Yep, she did not maintain any situational awareness after the shooting started and became threat focused as briandg indicated.



As for the lack of situational awareness happening to everyone, I have managed to make more than one firearms instructor mad who claimed to always be in condition yellow, head on a swivel. My favorite was debunking D*** B***** while at a Subway sandwich shop as he was telling two other students about how he had a 6th sense about what was going on around him as I stood behind him making stabbing motions.



You can be assured that when some of these purportedly high speed low drag folks tell you how good they are at maintaining situational awareness all the time that they are flat out lying or are self deceived at how good they are. We all have our comfort zones and we all have problems with fixation. Lack of situational awareness does happen to everyone.

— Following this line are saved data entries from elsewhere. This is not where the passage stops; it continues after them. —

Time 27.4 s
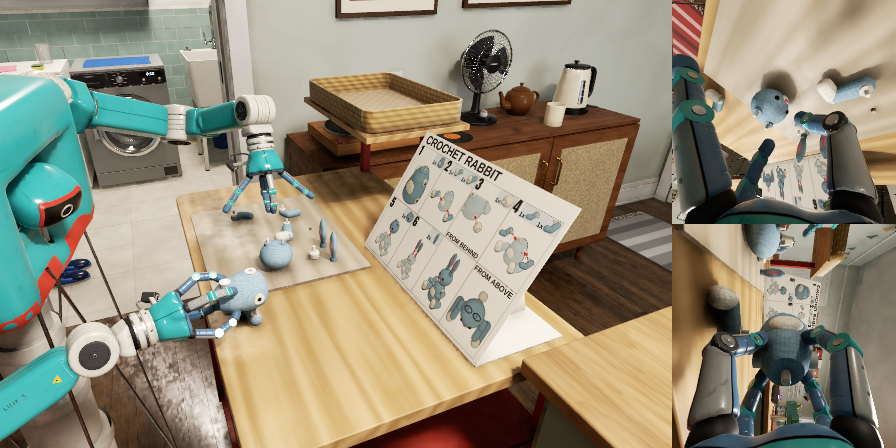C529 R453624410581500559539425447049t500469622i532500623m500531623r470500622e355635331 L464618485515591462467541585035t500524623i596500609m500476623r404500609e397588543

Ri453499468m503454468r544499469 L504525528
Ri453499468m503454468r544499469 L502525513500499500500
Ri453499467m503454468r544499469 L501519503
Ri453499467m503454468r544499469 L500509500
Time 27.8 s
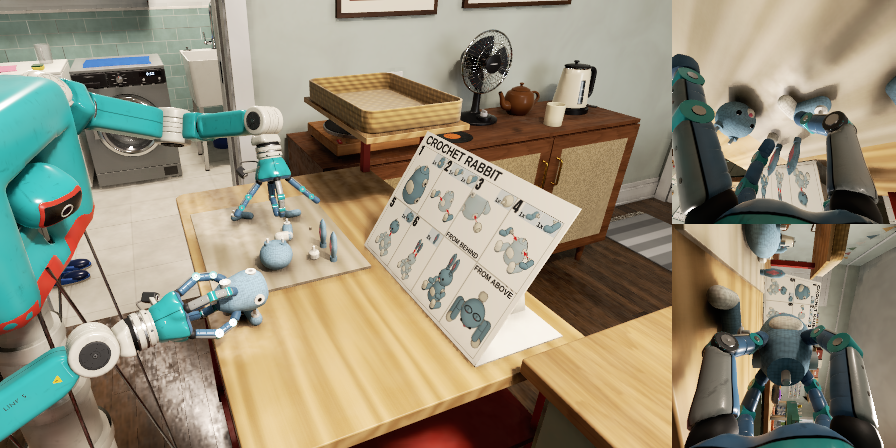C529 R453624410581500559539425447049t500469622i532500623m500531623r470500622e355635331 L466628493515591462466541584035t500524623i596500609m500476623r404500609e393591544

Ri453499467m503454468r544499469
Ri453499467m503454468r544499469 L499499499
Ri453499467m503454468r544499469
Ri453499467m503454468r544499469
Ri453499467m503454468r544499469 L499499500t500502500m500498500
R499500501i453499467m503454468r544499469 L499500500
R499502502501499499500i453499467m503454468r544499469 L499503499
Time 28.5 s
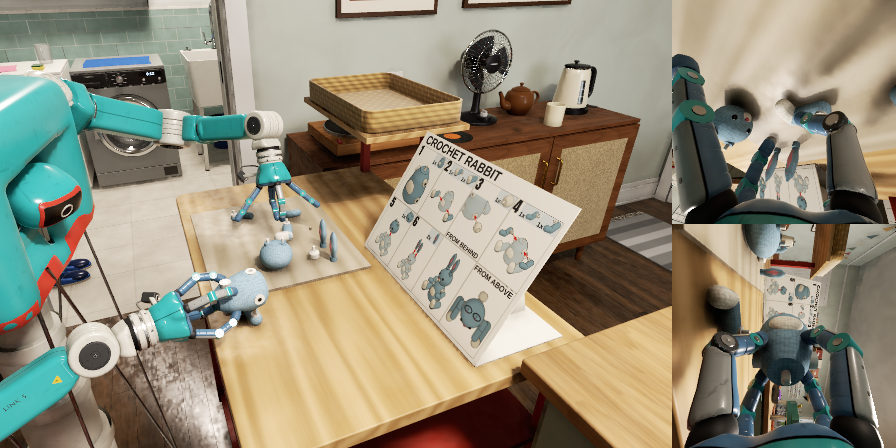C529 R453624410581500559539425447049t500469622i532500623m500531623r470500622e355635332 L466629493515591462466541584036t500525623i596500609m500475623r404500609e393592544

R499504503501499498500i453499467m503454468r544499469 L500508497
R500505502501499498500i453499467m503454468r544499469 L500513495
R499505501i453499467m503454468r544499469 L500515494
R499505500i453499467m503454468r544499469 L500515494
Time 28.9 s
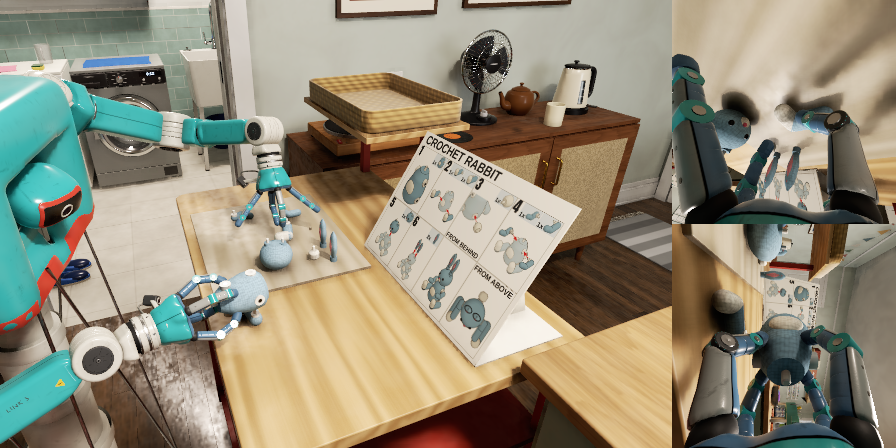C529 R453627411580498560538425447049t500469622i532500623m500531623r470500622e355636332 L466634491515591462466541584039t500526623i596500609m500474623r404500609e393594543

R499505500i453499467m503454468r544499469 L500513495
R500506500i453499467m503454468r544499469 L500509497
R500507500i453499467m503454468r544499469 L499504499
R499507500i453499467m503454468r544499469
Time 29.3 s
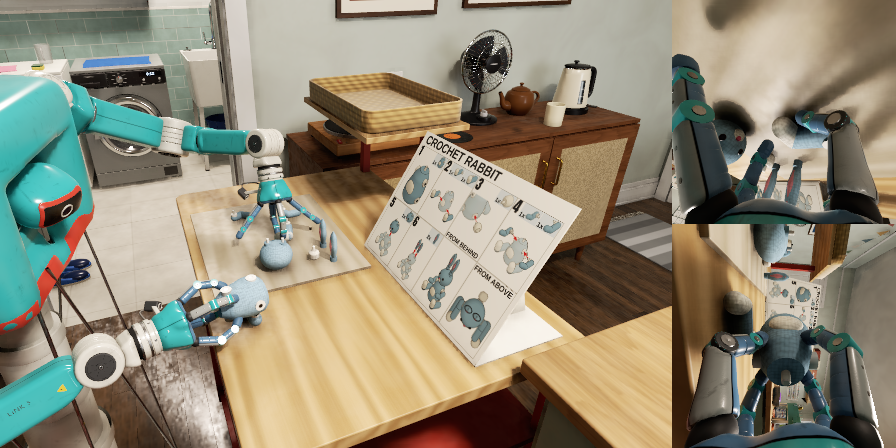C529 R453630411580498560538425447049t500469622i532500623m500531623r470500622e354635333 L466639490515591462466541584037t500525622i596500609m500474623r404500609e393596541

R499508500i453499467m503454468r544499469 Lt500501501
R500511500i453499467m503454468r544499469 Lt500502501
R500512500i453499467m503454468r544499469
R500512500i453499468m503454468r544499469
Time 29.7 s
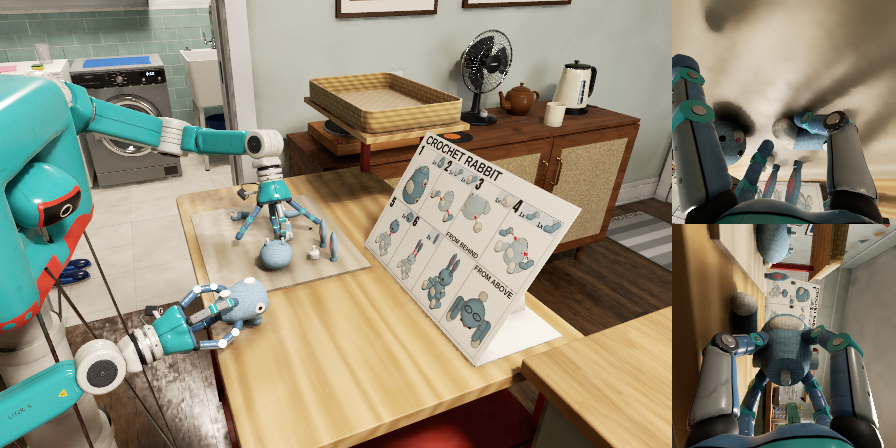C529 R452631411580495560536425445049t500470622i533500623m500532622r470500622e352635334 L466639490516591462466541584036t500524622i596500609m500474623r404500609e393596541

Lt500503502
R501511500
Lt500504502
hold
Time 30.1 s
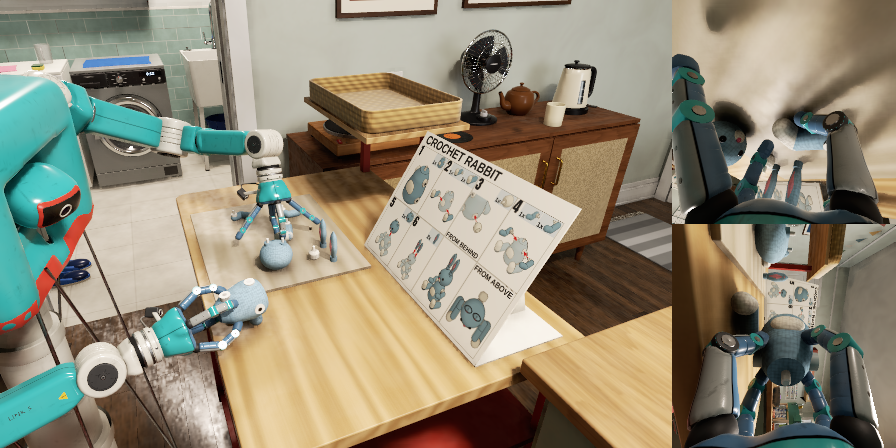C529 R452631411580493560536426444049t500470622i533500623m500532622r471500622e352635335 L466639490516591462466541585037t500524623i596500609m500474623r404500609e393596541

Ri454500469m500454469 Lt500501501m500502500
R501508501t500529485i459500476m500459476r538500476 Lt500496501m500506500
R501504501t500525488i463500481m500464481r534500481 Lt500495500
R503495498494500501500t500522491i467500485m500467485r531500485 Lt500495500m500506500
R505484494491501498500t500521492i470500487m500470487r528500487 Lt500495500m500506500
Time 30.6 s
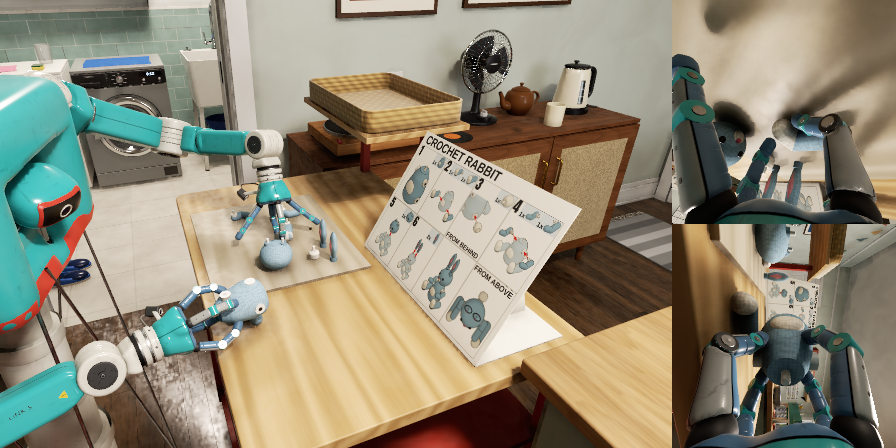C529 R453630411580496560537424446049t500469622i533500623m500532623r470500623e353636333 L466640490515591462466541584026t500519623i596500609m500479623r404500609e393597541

What are you talking about? I can see every angle of a room and EVERY conceivable threat in the universe when I enter a room. I would never get distracted by my cell phone, talking to other humans, glancing a bit too much at the super hot college girl with very little clothing on, or the loud sounds coming from some random unknown area. Nope. Could never happen! I have 360 degree field of view around me. I have this flawless technique where when I walk into a room, I just spin rapidly in circles. It works really well. Now I just need to figure out what is wrong with my shoes. They keep messing up my shooting because I keep falling down for some reason. Lol.

But seriously. Yea. Anyone can be distracted at any time. Just takes the right stimulus.

https://youtu.be/Hw88MWoqenQ

I always liked this scene from the Matrix as a good example of that reality.